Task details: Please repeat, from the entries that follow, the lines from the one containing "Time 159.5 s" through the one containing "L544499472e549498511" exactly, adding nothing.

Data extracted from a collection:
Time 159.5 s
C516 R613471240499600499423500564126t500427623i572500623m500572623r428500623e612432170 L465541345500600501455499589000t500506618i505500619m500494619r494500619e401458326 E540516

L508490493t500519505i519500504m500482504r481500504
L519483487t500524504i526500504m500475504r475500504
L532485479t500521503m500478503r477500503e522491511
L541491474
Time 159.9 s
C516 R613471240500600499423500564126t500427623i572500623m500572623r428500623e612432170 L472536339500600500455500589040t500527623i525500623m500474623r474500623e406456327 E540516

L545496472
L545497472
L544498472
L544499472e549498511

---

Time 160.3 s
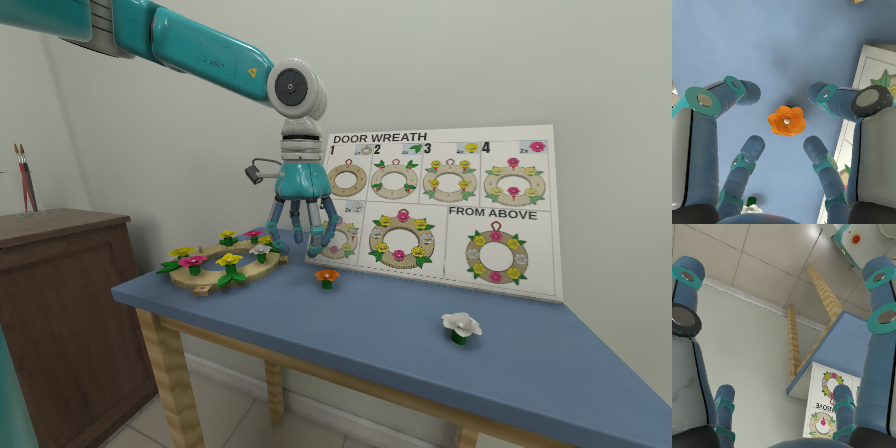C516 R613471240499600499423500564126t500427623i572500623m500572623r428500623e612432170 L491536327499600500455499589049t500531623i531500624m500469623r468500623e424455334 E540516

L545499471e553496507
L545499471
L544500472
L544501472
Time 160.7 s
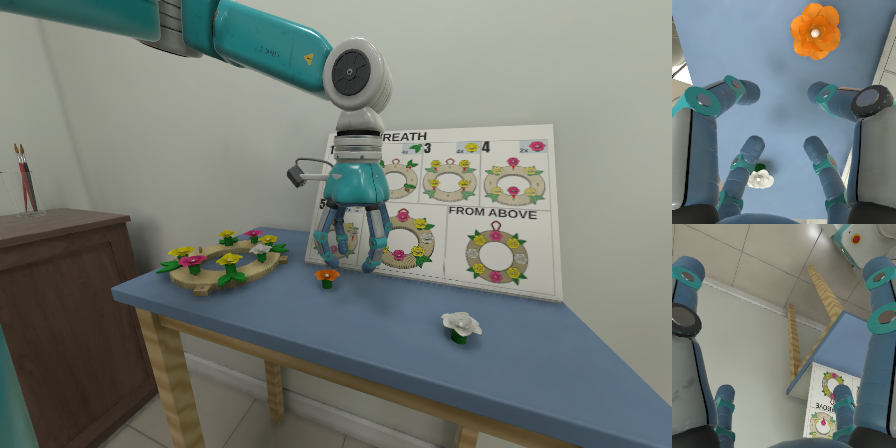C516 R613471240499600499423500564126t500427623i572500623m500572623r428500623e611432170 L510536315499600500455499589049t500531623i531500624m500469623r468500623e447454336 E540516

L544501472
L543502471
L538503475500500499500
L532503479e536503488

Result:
Time 159.5 s
C516 R613471240499600499423500564126t500427623i572500623m500572623r428500623e612432170 L465541345500600501455499589000t500506618i505500619m500494619r494500619e401458326 E540516

L508490493t500519505i519500504m500482504r481500504
L519483487t500524504i526500504m500475504r475500504
L532485479t500521503m500478503r477500503e522491511
L541491474
Time 159.9 s
C516 R613471240500600499423500564126t500427623i572500623m500572623r428500623e612432170 L472536339500600500455500589040t500527623i525500623m500474623r474500623e406456327 E540516

L545496472
L545497472
L544498472
L544499472e549498511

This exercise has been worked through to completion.